Trying not to turn this into "falsehoods developers believe about geographic names", but having done natural-language geocoding at scale (MetaCarta 2002-2010, acquired by Nokia) the most valuable thing was a growing set of tagged training data - because we were actually building the models out of that, but also because it would detect regressions; I suspect you needed something similar to "keep the LLMs in line", but you also need it for any more artisinal development approach too. (I'm a little surprised you even have a single-value-return search() function, issue#44 is just the tip of the iceberg - https://londonist.com/london/features/places-named-london-th... is a pretty good hint that a range of answers with probabilities attached is a minimum starting point...)

tomaytotomato 1 month ago

Thanks for this - its interesting how I have come to this conclusion as well.
My reworked approach is to return a list of results with a probability or certainty score.
In the situation of someone searching for London, I need to add some sort of priority for London, UK.
My dataset is sourced from an opensource JSON file which I am now pre-processing and identifying all collisions on it.
There are so many collisions!
Could I pick your brains and you could critique my approach? Thanks

skybrian 1 month ago

I find that asking it to write a design doc first and reviewing that (both you and the bot can do reviews) gets better results.

softwaredoug 1 month ago

Sounds a lot like model training and I’ve treated this sort of programming with AI exactly like that importantly making sure I have a test/train split

Make sure there’s a holdout the agent can’t see that it’s measured against. (And make sure it doesn’t cheat)

https://softwaredoug.com/blog/2026/01/17/ai-coding-needs-tes...

faxmeyourcode 1 month ago

> LLMs dont care about the story, they just care about the current state of the code

You have to tell it about the backstory. It does not know unless you write about it somewhere and give it as input to the model.

krona 1 month ago

The commit history of that repo is pretty detailed at first glance.

krona 1 month ago

If Claude read the entire commit history, wouldn't that allow it to make choices less incongruent with the direction of the project and general way of things?

px43 1 month ago

> it struggles

It does not struggle, you struggle. It is a tool you are using, and it is doing exactly what you're telling it to do. Tools take time to learn, and that's fine. Blaming the tools is counterproductive.
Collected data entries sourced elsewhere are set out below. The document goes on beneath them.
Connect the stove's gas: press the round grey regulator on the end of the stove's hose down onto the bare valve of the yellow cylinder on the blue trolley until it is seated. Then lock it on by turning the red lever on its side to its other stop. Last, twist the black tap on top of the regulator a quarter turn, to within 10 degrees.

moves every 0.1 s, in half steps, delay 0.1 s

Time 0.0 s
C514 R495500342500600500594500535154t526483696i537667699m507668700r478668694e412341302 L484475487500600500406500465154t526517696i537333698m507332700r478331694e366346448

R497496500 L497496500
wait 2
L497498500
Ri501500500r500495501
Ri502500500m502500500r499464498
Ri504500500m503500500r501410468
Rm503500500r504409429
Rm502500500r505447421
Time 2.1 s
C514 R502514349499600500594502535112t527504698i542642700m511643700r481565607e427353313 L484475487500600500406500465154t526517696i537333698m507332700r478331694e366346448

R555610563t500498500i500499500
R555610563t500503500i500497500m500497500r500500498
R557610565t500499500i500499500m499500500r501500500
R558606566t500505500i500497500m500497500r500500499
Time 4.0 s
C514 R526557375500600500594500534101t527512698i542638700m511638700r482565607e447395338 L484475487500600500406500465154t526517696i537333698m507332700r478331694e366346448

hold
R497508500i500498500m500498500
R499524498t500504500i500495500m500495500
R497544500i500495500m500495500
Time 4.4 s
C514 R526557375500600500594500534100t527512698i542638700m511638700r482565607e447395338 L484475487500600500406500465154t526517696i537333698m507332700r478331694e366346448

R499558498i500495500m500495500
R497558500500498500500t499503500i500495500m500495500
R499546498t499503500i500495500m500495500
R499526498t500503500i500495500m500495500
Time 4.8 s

If the code is well documented, at a high level and with inline comments, and if your instructions are clear, it'll figure it out. If it makes a mistake, it's up to you to figure out where the communication broke down and figure out how to communicate more clearly and consistently.

smrq 1 month ago

"My Toyota Corolla struggles to drive up icy hills." "It doesn't struggle, you struggle." ???
It's fine to critique your own tools and their strengths and weaknesses. Claiming that any and all failures of AI are an operator skill issue is counterproductive.
zeroCalories 1 month ago
Not all tools are right for all jobs. My spoon struggles to perform open heart surgery.
- rtp4me 1 month ago
  
  But as a heart surgeon, why would you ever consider using a spoon for the job? AI/LLMs are just a tool. Your professional experience should tell you if it is the right tool. This is where industry experience comes in.
  
  1 reply →
vrighter 1 month ago

A tool is something I can tightly control. A thing that may or may not work today, and if it does, might stop working tomorrow when the model gets updated without any notification to anyone, the output of which I have to very carefully scrutinize anyway, is not a tool. It's a toy.
whateveracct 1 month ago

This sounds like coding with plaintext with extra steps.